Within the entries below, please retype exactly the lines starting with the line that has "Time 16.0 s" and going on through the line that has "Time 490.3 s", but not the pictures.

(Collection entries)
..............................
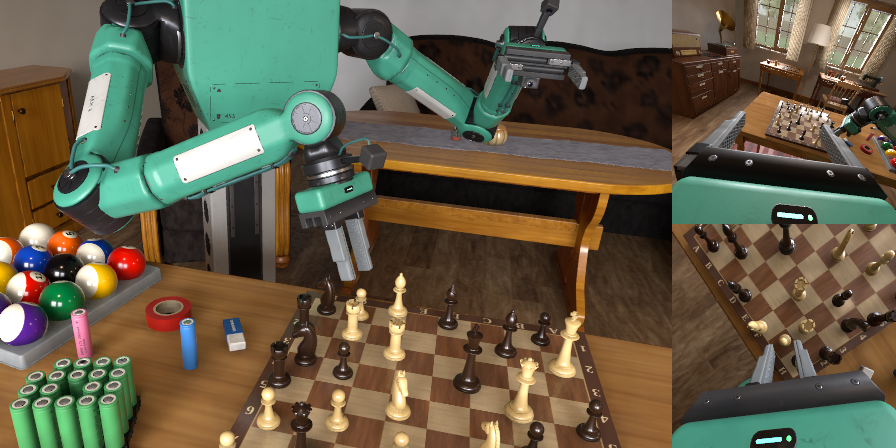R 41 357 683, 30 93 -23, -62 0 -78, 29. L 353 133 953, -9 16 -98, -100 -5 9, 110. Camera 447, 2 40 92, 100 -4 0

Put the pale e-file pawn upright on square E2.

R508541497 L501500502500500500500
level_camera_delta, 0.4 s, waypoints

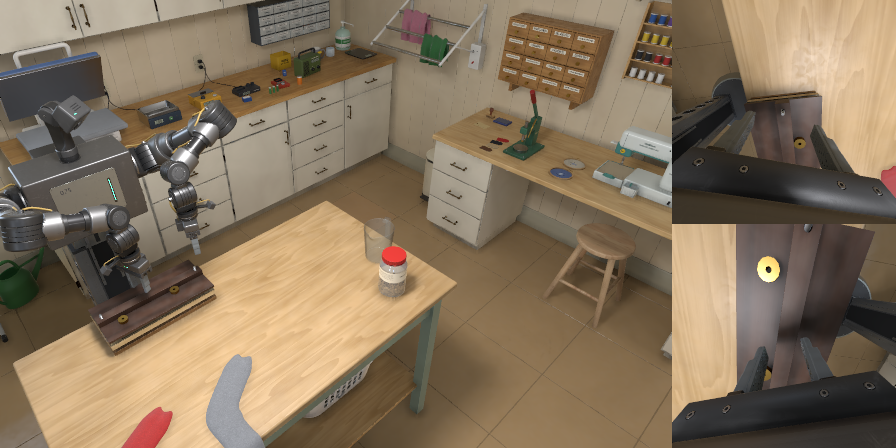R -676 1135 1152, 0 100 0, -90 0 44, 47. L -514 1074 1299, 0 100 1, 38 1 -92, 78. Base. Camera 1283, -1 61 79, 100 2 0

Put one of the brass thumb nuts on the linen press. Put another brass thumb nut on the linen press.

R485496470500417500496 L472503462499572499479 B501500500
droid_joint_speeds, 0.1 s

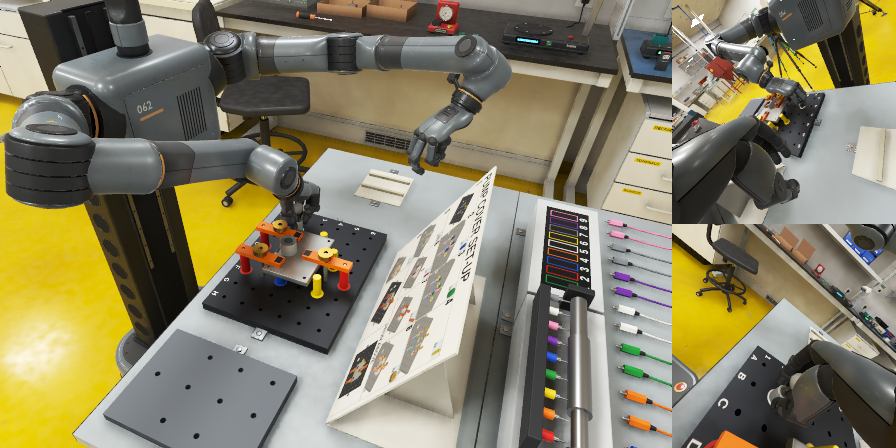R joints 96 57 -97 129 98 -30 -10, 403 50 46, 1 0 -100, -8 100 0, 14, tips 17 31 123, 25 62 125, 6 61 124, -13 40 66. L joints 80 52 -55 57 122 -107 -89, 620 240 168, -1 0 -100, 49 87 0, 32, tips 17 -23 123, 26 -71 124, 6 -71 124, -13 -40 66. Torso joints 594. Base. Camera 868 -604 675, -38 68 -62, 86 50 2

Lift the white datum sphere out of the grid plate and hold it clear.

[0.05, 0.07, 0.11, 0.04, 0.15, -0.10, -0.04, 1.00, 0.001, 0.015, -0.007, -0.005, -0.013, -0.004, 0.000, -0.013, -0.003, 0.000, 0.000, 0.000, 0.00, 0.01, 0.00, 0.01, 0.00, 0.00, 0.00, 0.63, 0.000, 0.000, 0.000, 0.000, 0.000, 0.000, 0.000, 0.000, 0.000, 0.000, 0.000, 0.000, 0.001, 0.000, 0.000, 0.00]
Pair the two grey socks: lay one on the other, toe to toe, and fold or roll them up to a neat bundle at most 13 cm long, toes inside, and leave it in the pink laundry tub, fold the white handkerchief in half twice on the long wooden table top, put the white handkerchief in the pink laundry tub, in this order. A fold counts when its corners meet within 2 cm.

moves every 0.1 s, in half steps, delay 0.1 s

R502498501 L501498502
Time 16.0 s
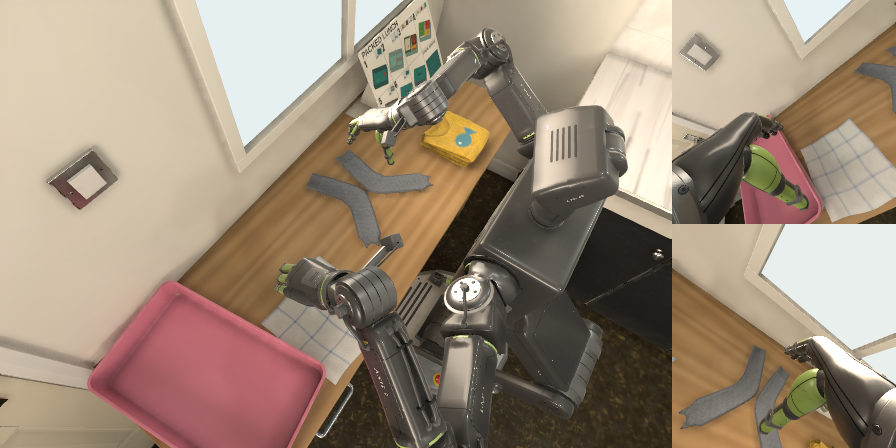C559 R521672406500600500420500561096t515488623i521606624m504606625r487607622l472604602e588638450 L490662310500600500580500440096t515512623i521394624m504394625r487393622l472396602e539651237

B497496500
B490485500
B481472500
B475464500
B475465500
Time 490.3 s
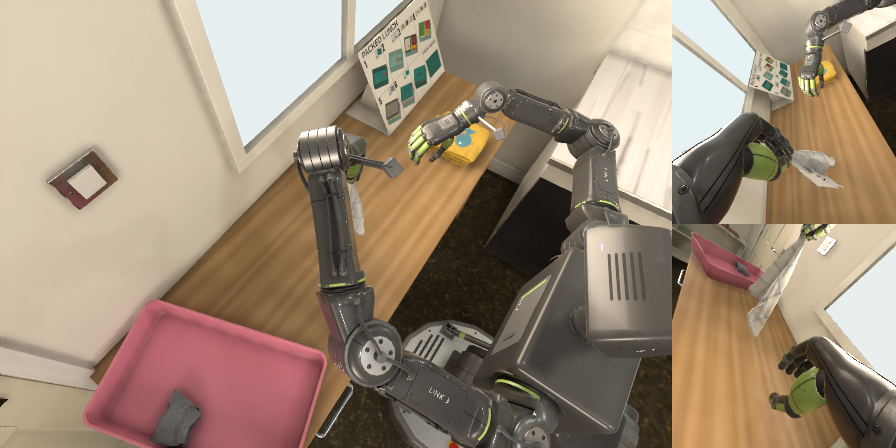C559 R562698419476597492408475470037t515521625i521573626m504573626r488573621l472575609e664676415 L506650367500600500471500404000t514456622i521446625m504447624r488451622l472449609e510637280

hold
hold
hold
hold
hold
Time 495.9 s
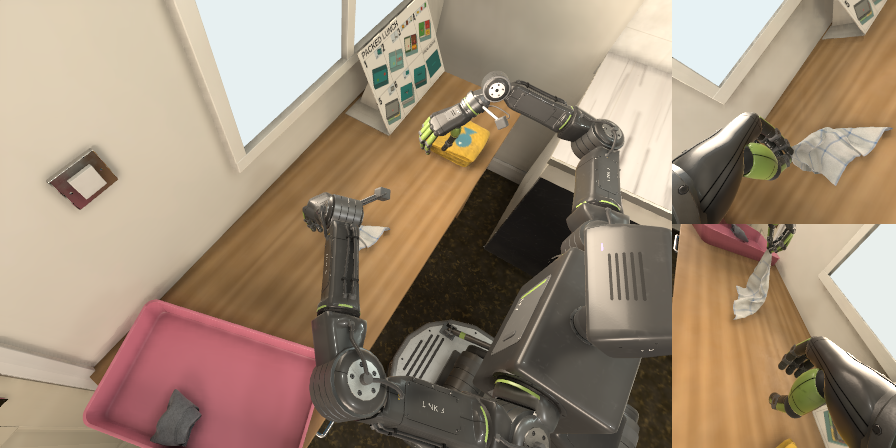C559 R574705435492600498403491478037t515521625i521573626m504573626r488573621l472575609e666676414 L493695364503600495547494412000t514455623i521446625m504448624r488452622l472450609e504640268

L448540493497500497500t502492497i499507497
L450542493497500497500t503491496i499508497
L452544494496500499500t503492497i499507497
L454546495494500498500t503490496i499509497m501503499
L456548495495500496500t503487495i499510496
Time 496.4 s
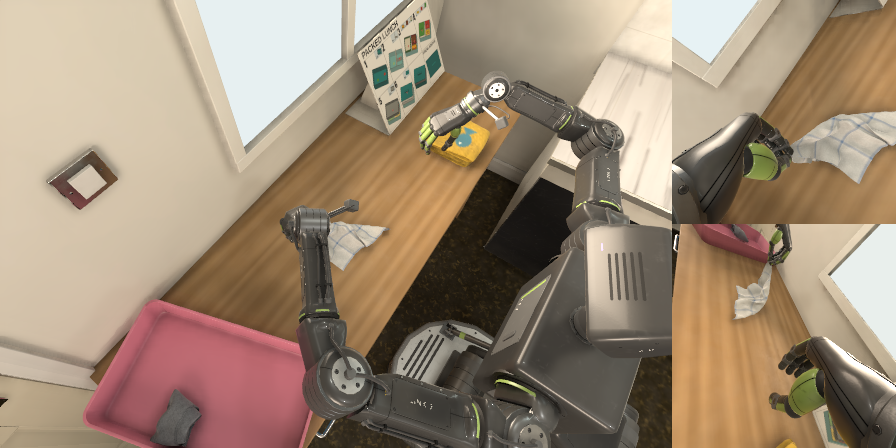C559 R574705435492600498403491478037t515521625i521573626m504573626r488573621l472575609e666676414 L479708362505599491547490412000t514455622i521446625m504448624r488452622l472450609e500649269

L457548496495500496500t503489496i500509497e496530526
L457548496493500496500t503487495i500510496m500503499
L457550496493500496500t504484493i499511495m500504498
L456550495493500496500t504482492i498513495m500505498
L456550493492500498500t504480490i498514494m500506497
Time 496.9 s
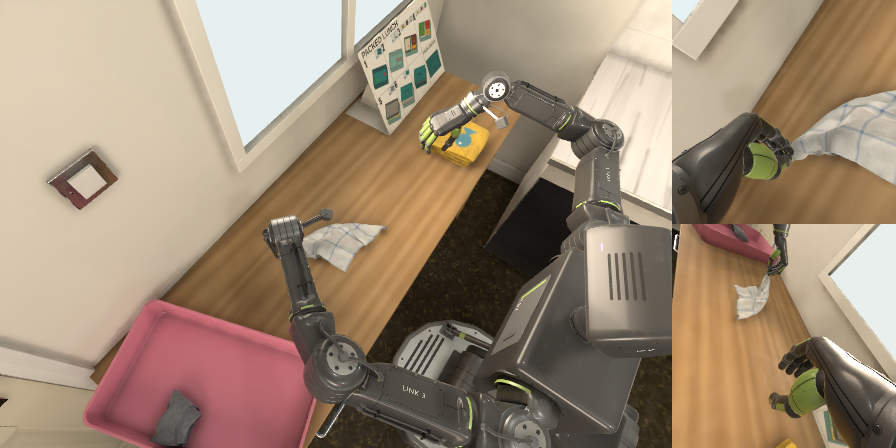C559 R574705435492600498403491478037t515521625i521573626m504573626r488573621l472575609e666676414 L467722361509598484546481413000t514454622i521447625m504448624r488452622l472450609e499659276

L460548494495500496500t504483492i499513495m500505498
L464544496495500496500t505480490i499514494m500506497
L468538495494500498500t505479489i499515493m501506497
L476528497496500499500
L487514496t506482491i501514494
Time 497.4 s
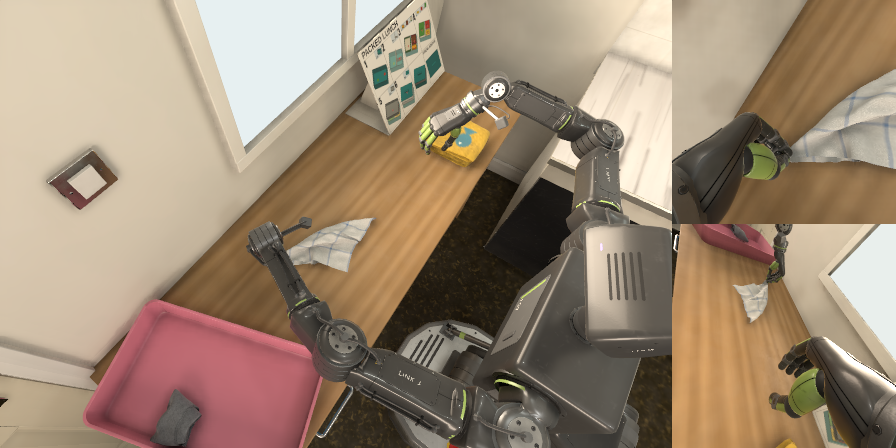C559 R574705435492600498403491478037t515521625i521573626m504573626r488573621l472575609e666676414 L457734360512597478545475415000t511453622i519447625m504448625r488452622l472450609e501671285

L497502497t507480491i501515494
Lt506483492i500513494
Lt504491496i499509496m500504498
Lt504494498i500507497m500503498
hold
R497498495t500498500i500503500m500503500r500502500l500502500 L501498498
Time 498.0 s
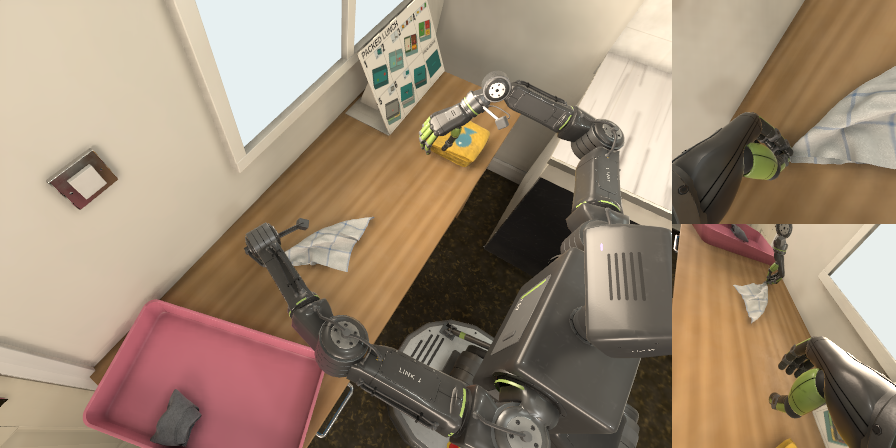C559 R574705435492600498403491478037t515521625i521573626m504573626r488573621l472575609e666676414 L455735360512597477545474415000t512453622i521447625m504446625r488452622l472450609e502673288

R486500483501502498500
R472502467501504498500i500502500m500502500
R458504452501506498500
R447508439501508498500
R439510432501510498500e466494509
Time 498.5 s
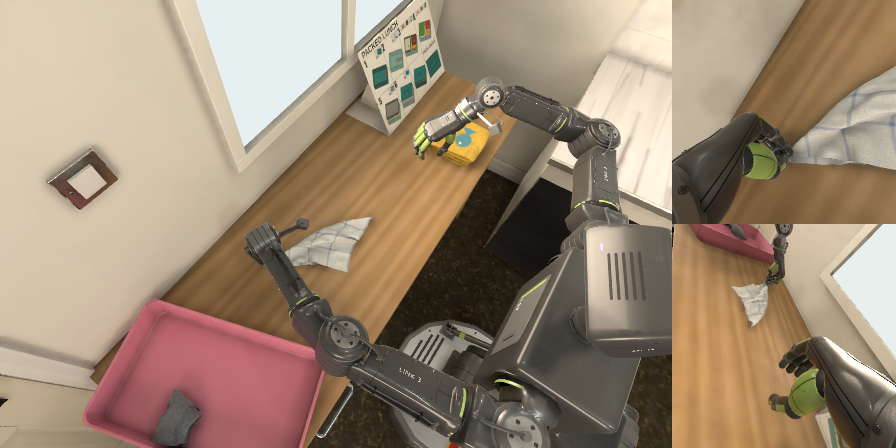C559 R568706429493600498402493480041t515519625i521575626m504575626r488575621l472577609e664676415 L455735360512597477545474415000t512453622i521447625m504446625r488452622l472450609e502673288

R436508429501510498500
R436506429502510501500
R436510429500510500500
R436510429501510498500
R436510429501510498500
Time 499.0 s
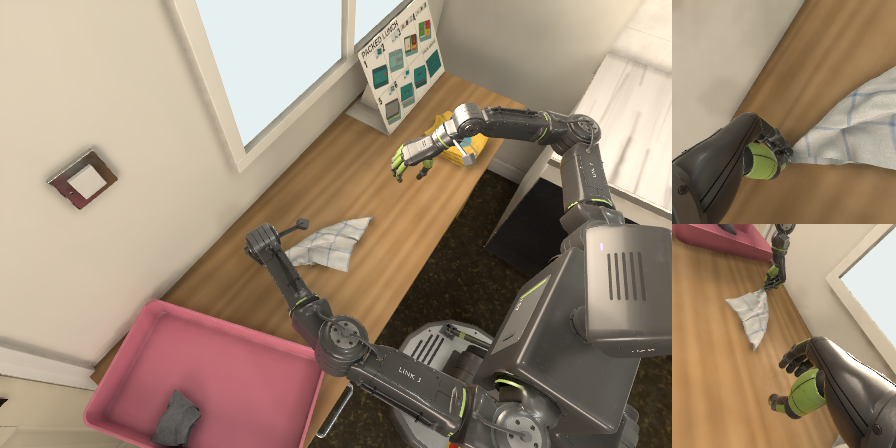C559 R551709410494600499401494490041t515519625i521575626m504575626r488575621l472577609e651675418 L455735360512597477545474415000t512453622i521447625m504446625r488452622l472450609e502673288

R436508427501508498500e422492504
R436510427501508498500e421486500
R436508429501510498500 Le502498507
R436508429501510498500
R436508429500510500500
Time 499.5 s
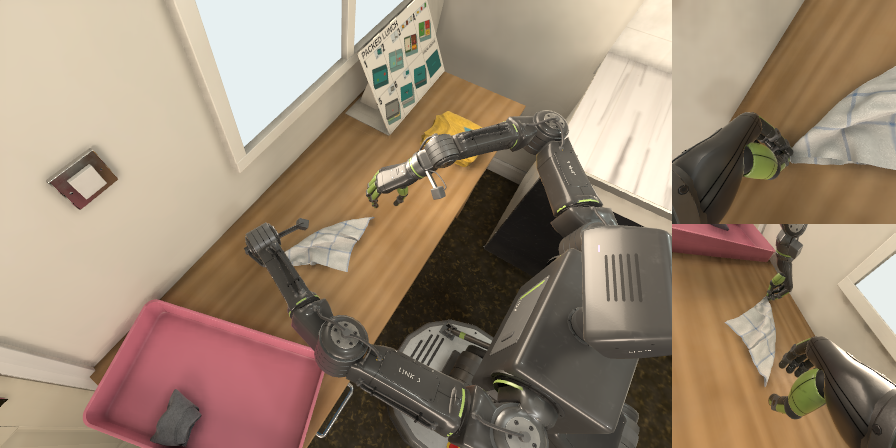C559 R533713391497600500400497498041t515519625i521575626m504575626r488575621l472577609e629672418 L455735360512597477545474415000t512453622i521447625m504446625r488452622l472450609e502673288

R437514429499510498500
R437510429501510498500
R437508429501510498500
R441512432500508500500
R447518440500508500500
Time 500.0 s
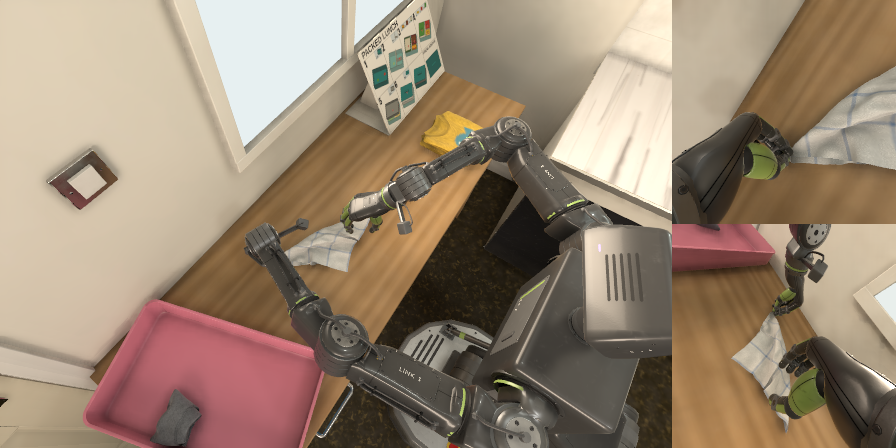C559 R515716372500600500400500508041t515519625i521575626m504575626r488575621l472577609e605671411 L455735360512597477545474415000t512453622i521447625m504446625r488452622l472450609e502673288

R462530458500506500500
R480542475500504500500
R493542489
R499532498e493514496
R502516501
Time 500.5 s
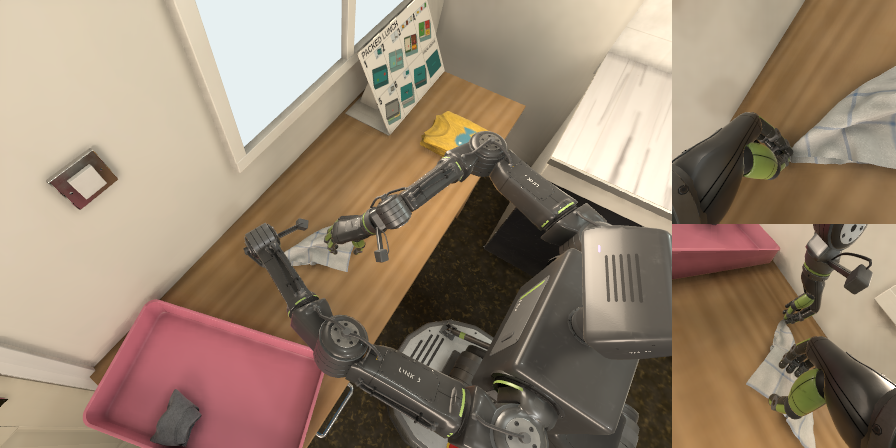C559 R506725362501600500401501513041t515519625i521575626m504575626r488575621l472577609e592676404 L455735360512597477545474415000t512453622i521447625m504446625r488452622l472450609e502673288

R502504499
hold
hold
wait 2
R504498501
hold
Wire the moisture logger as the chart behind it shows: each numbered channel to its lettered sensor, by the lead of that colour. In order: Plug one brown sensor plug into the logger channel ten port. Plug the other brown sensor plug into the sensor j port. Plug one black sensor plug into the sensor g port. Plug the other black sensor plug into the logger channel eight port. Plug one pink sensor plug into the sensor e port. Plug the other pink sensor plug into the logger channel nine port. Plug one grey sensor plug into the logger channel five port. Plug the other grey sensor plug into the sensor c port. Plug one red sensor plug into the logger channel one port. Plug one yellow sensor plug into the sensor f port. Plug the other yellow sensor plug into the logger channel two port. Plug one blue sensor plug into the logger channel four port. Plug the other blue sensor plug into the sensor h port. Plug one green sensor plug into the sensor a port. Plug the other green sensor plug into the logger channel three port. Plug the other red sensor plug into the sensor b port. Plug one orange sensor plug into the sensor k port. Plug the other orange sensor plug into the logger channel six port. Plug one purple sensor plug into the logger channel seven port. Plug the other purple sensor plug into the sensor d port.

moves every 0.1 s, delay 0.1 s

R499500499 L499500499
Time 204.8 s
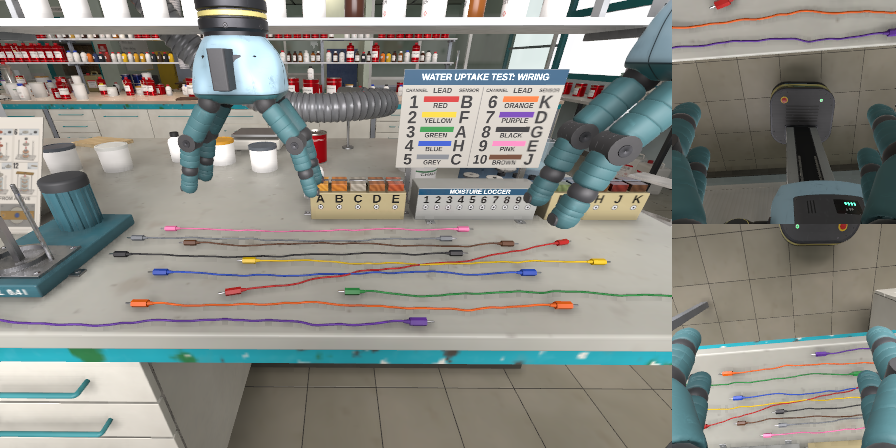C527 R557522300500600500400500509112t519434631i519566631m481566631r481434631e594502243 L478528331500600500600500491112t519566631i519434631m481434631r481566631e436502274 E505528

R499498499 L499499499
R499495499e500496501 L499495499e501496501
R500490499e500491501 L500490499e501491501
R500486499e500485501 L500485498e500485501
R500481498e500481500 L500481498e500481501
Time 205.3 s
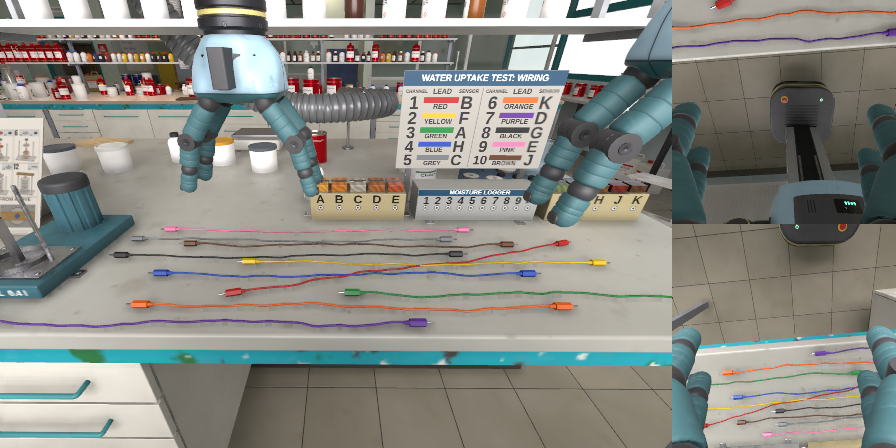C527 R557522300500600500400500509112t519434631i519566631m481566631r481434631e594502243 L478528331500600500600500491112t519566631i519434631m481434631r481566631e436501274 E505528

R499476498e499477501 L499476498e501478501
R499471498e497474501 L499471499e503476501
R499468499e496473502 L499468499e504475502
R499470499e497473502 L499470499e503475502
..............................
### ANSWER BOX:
Time 16.0 s
C559 R521672406500600500420500561096t515488623i521606624m504606625r487607622l472604602e588638450 L490662310500600500580500440096t515512623i521394624m504394625r487393622l472396602e539651237

B497496500
B490485500
B481472500
B475464500
B475465500
Time 490.3 s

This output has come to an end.